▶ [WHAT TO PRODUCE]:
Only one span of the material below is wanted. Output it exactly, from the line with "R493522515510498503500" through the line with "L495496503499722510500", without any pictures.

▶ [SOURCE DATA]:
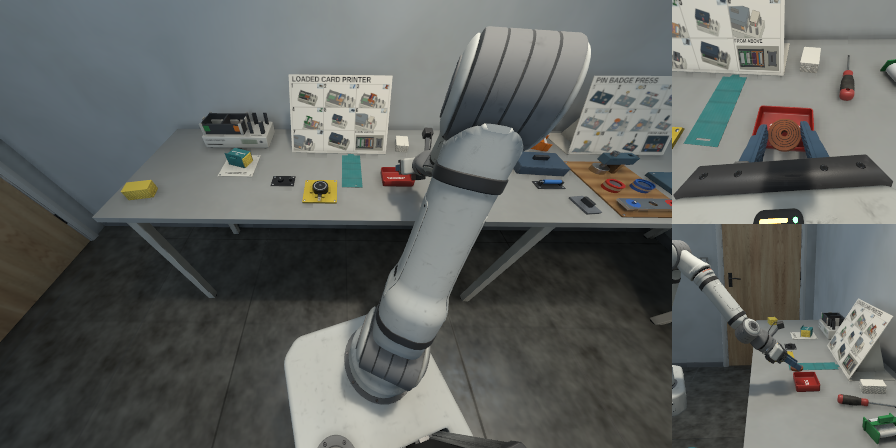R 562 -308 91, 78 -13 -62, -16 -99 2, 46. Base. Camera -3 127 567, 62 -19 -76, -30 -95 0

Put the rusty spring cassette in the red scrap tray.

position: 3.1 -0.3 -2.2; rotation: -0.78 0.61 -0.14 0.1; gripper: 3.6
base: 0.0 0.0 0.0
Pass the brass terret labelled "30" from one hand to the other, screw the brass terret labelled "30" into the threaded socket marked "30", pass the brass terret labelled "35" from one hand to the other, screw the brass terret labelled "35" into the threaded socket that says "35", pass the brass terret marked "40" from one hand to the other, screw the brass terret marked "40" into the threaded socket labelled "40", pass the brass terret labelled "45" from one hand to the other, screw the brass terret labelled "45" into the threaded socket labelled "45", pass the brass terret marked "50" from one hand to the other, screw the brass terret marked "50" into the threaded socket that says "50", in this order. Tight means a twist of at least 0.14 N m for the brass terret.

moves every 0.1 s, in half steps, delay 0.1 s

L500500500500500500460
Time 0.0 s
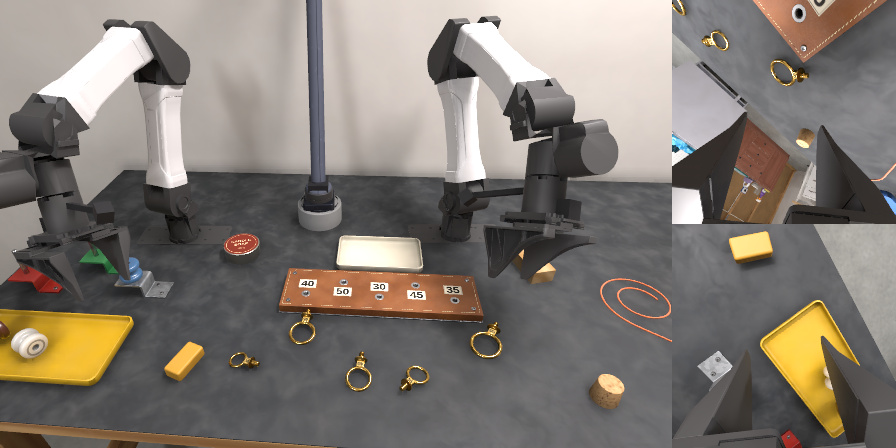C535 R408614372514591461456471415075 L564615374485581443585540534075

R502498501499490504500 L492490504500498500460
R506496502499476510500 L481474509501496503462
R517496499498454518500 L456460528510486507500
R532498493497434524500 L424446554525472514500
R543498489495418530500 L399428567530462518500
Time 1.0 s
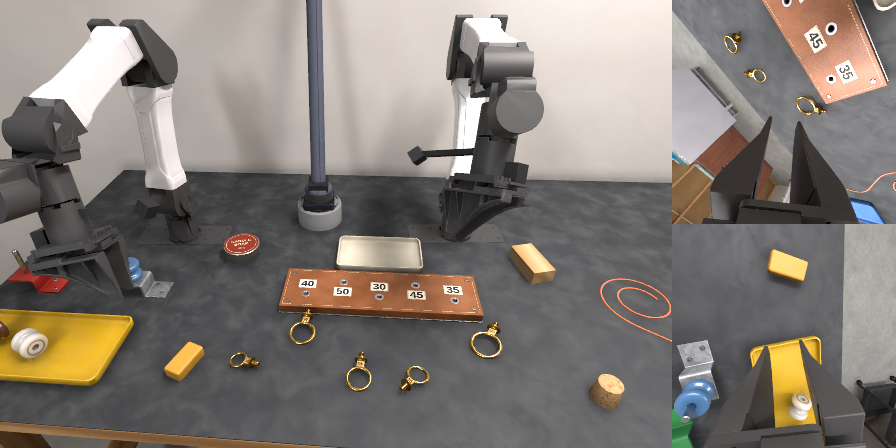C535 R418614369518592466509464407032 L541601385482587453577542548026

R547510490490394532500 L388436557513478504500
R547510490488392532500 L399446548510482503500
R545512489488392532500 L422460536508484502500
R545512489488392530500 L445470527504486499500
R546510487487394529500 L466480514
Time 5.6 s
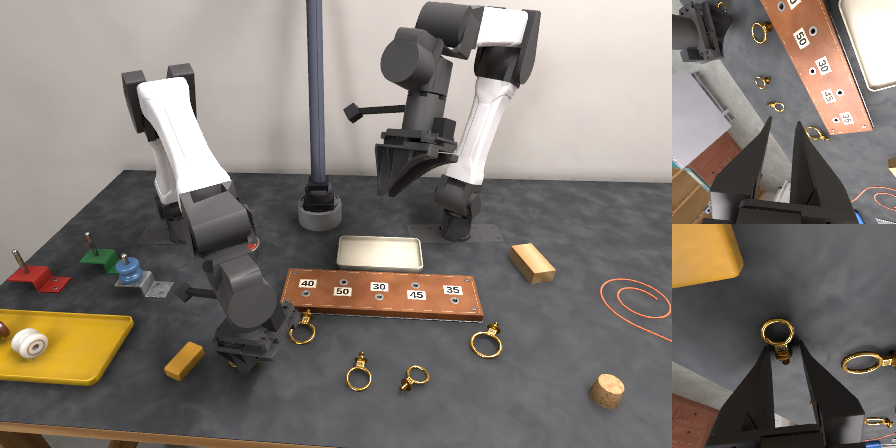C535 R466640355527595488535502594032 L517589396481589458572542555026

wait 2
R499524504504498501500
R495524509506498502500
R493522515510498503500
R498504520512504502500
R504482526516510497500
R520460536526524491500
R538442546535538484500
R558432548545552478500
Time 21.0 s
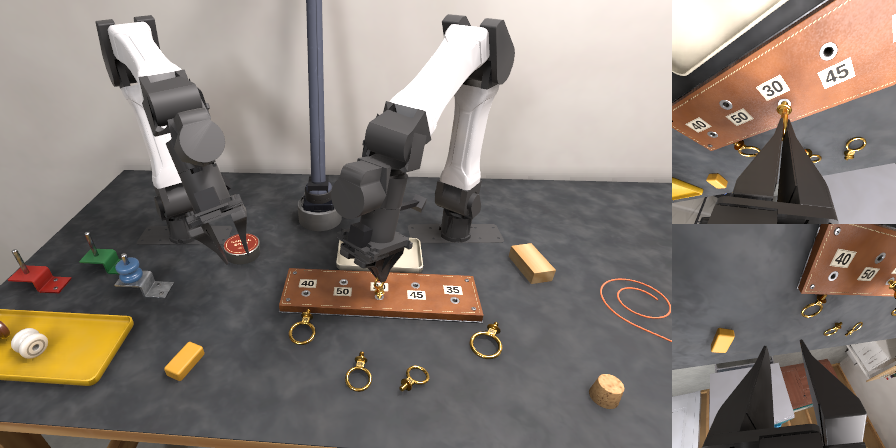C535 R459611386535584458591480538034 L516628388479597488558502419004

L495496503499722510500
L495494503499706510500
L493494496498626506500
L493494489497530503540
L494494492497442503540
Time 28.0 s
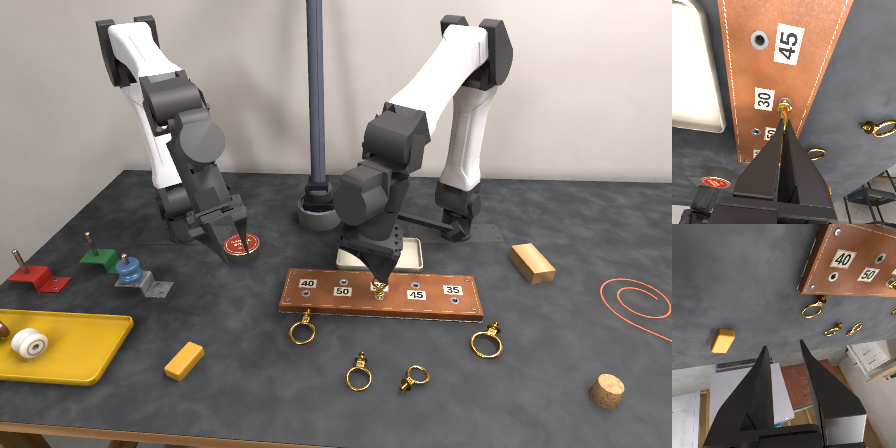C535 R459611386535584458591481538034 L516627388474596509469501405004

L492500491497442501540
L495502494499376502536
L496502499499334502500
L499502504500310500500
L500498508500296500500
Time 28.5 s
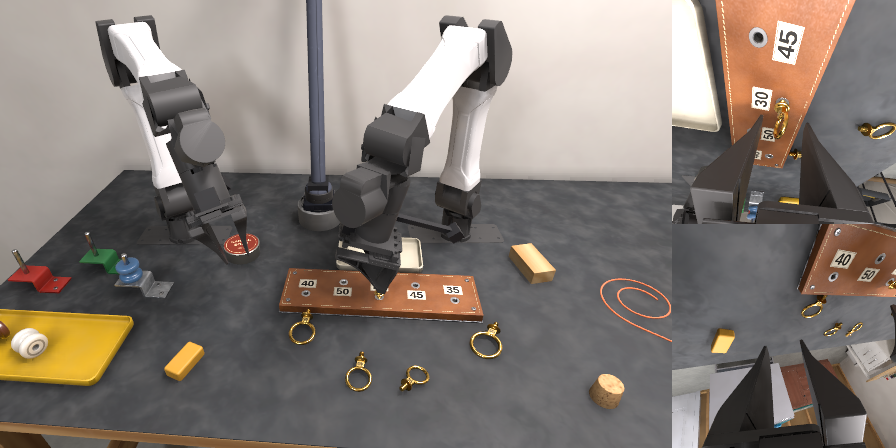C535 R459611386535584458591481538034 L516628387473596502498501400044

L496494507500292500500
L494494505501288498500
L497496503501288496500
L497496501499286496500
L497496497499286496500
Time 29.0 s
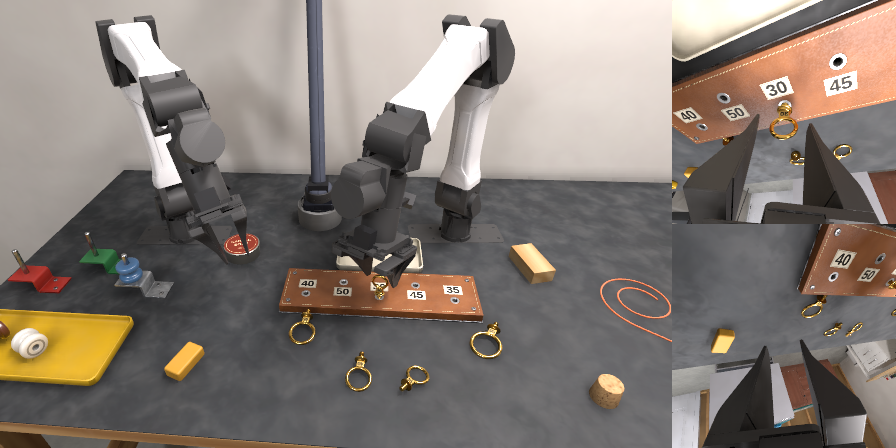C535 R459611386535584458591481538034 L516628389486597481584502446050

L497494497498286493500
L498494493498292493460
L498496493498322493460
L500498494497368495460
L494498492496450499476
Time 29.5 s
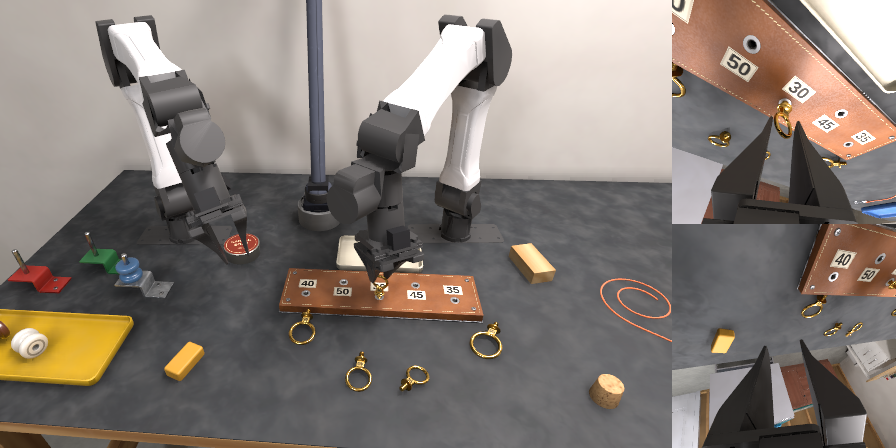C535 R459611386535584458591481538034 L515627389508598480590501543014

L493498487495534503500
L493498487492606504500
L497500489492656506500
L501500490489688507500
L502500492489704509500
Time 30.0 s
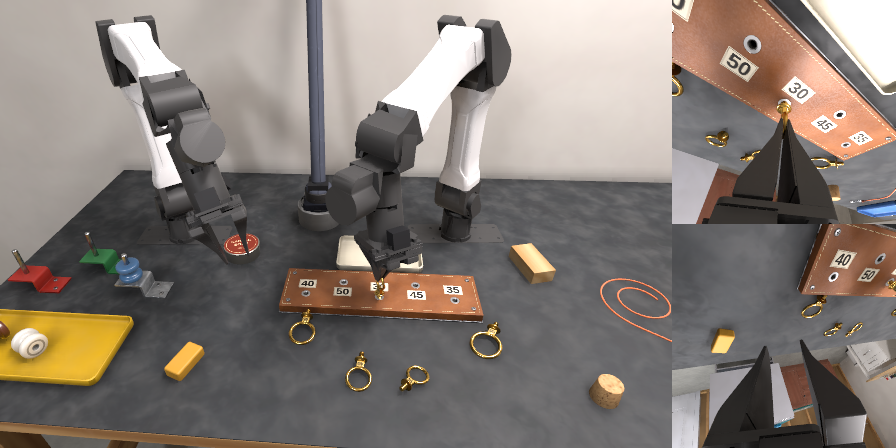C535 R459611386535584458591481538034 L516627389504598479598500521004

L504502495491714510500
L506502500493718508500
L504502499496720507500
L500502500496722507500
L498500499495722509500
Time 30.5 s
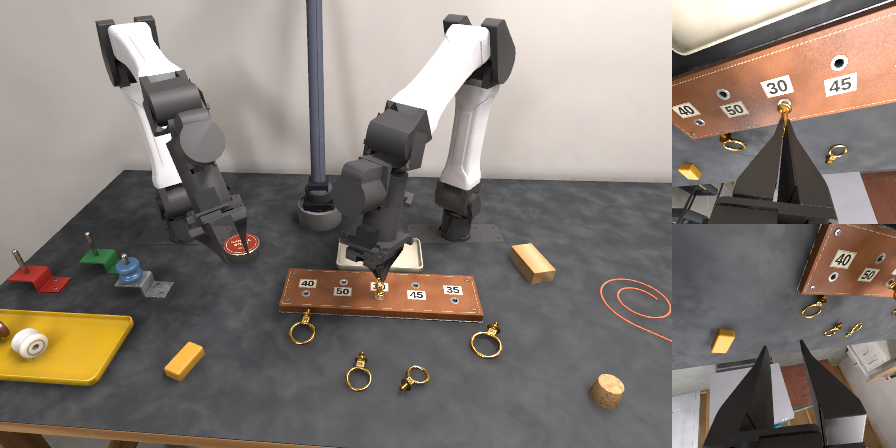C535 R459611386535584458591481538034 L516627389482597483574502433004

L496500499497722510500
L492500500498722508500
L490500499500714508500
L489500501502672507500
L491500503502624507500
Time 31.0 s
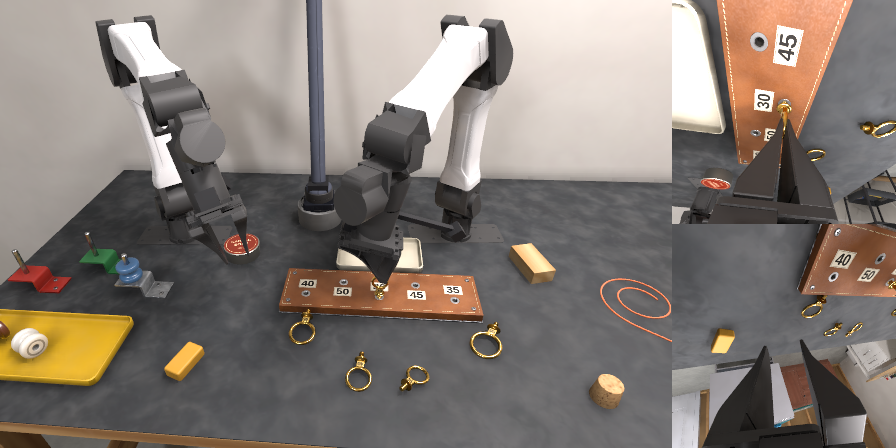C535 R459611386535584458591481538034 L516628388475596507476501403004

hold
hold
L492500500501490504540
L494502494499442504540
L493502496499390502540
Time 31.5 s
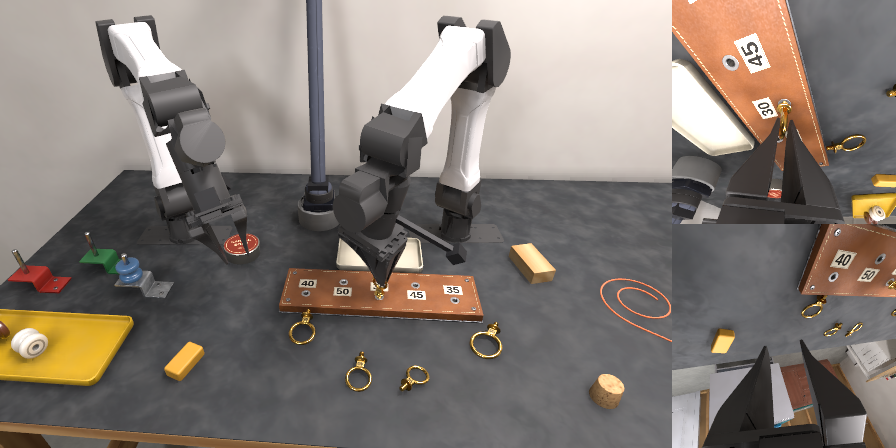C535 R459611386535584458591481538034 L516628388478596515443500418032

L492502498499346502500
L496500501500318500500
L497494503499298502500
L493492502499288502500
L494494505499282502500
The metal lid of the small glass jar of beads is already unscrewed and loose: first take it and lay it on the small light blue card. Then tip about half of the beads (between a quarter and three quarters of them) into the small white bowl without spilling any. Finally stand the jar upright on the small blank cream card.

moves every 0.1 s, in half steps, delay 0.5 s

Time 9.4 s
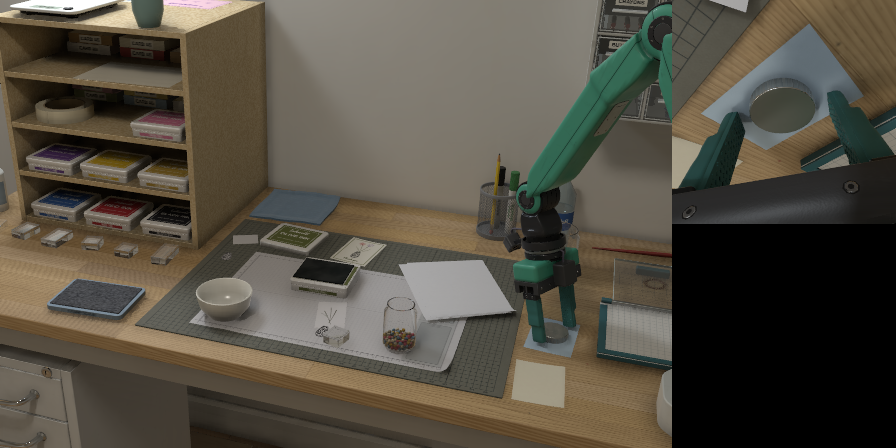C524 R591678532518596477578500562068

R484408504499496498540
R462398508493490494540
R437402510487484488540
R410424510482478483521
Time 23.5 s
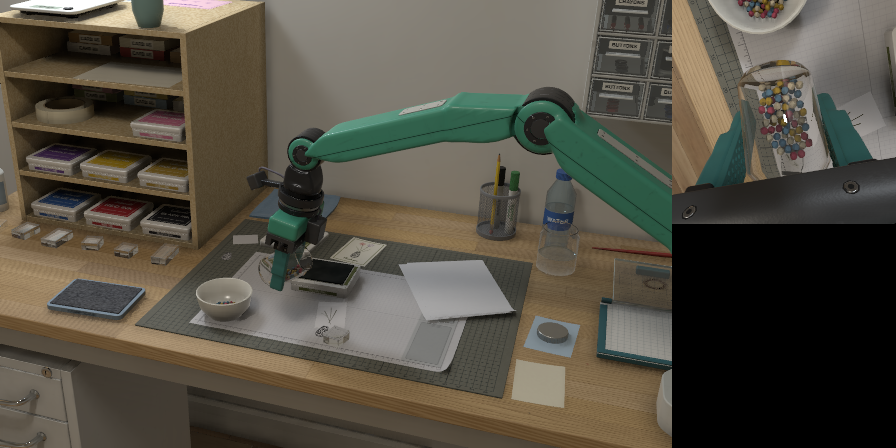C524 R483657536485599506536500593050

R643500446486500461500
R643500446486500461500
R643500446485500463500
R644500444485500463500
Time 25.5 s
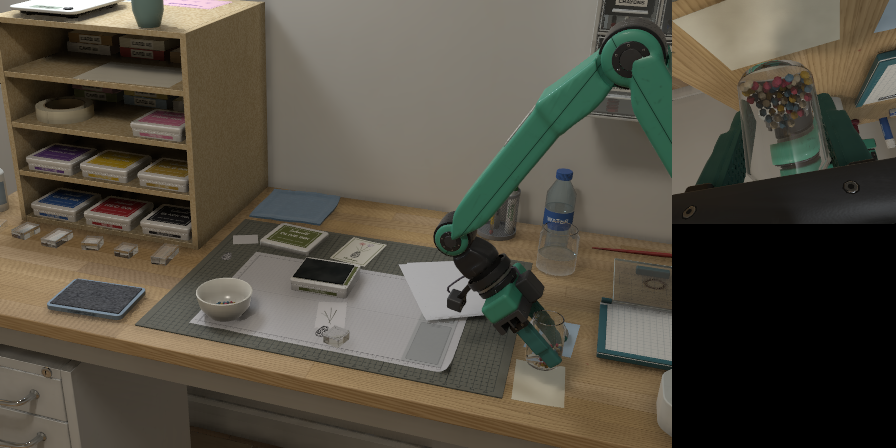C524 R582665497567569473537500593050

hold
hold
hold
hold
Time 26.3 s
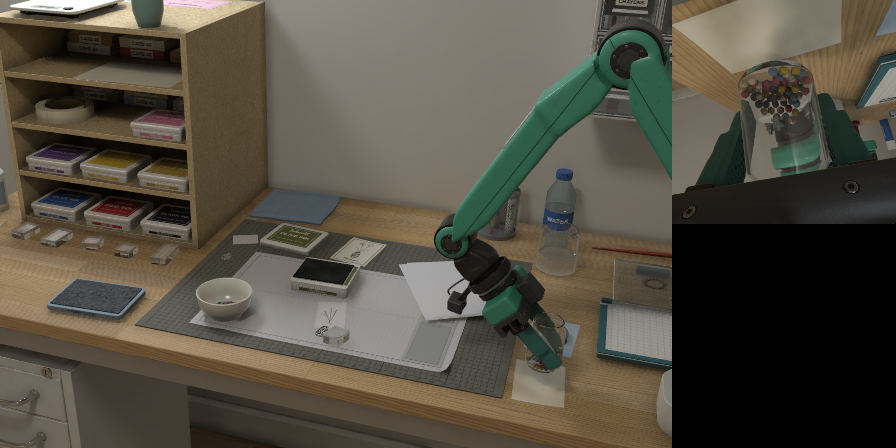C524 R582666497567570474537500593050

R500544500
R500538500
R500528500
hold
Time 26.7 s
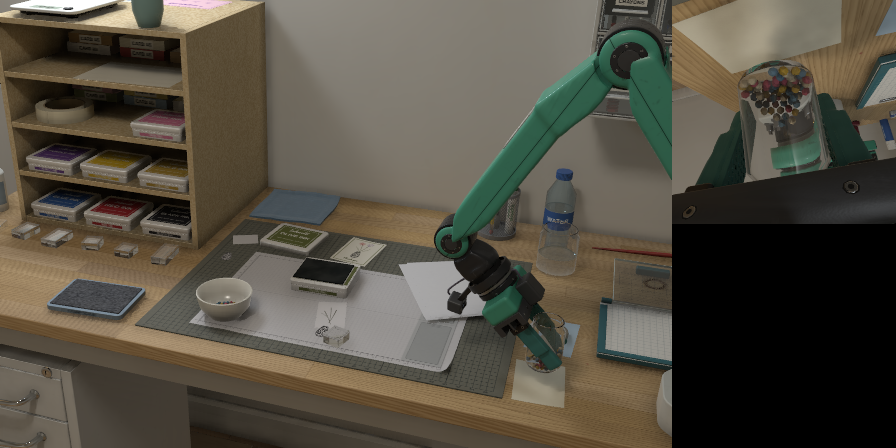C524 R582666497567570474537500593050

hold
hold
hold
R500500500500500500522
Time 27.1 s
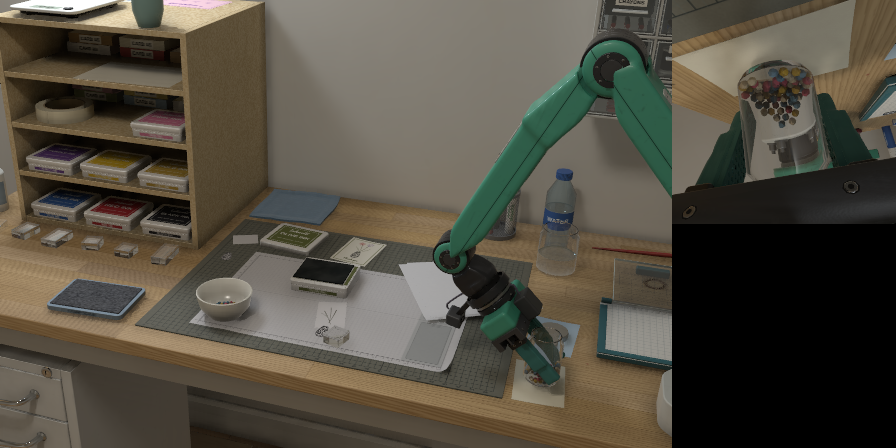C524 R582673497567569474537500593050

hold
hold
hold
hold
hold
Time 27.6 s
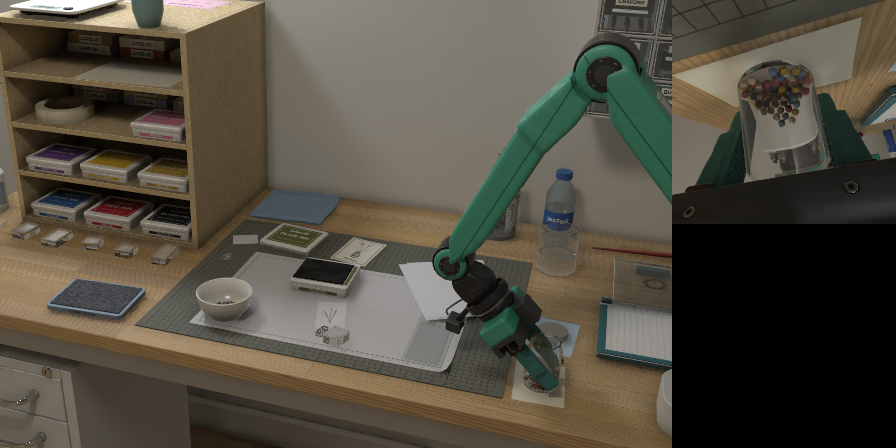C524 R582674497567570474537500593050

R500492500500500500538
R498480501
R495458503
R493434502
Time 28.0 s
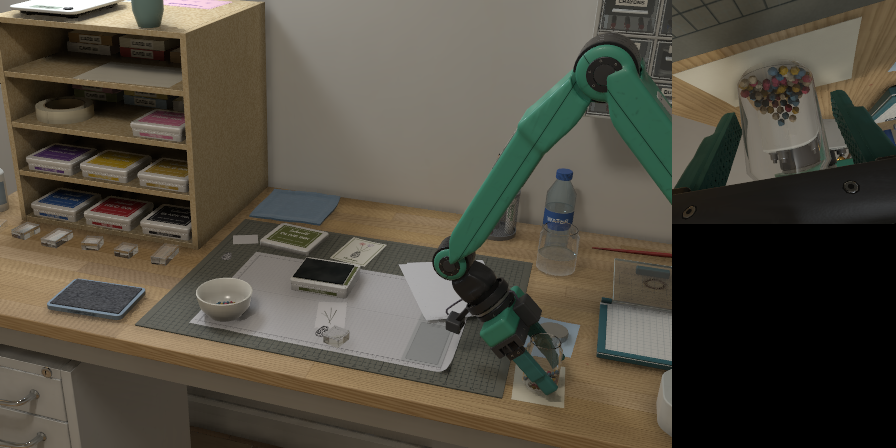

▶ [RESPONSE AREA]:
R493522515510498503500
R498504520512504502500
R504482526516510497500
R520460536526524491500
R538442546535538484500
R558432548545552478500
Time 21.0 s
C535 R459611386535584458591480538034 L516628388479597488558502419004

L495496503499722510500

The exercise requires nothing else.